CSS Frameworks like Twitter Bootstrap are wonderful for creating sites quickly and easily but they provide a lot of styles that go unused and require a lot of style related markup.
OOCSS address serious problems with current CSS practices. But it comes at a high price. It requires developers to add non-semantic classes to markup.For small, static websites or one page sites this isn't much of a problem. For large sites and CMS sites this can create a maintainability issue.
I do a lot of WordPress theme development and I cannot take for granted that end users will know how to style content themselves. Using an OOCSS approach, the end user may have to add classes to headings to center them or make them bold.
Sure I can create preset styles for them or they could use the visual editor to style posts without any HTML knowledge but this is time consuming and may result in inconsistent styles if content creators are just styling posts according to their preference. They may also have to go through these posts again and change styles to make them consistent. This could be very time consuming and expensive.

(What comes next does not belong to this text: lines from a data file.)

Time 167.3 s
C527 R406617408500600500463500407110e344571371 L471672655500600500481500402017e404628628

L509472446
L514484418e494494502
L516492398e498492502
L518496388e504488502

This defeats the entire purpose of CSS.
The power of CSS lies in its ability to create consistent styles with minimal effort for those creating content. Components should be flexible and reusable but this doesn't have to come and the cost of clean, semantic HTML.
However, writing the same styles over and over for elements is time consuming and error prone. Its also difficult to maintain in the long run.
I've been searching for a middle ground. The best solution I have found so far is Sass mixins and extends. They allow for the creation of reusable components without cluttering markup. They can simply be included when existing elements and semantic classes are styled.
Over the last few weeks I've put together a library of Sass utilities. This allows me to reuse styles and still keep my HTML mostly free of style classes. For example, instead of creating several classes of buttons and adding them to my markup, I can create mixins and just add them to my stylesheets.
Instead of this:
<a class="button-link rounded-button center">Centered Button</a>
I can create a mixin that creates a basic button shape and then build off of this basic mixin create specific mixins for pill buttons, glass buttons, rounded buttons.
@mixin button-link($color, $bk-color) {
color: $color;
padding: 10px 0 10px 0;
text-decoration: none;
background-color: $bk-color;
&:hover {
background-color: $color;
color: $bk-color;
text-decoration: none;
}
}
@mixin centered-button($color, $bk-color) {
margin-left: auto;
margin-right: auto;
@include button-link($color, $bk-color);
}
.button-link {
@include centered-button(white, black);
}
This way I can have one .button-link
class and style it according to its container. This results in much cleaner, more semantic markup.
I could also create style classes like .pill-button
or .rounded-button
by including the appropriate mixin in my stylesheet but I find that I don't really use multiple button styles in the same container.
If I have buttons that perform a specific task such as deleting an item from a database I could create a class called .button-link-delete
and change the background-color argument to red. This is still a semantic class because it describes the button's purpose. If I decide all buttons that delete items should have a yellow background I only need to change my stylesheet. I don't have to change an .danger
class to .alert
.
Also, I can still use classes like .center
or .danger
if necessary. This is a middle ground approach between OOCSS and purely semantic HTML.
This method also results in a much leaner end CSS files. Any unused mixins are not included in my CSS files. I can also develop a library of sass mixins that I can include in all my projects for truly reusable styles.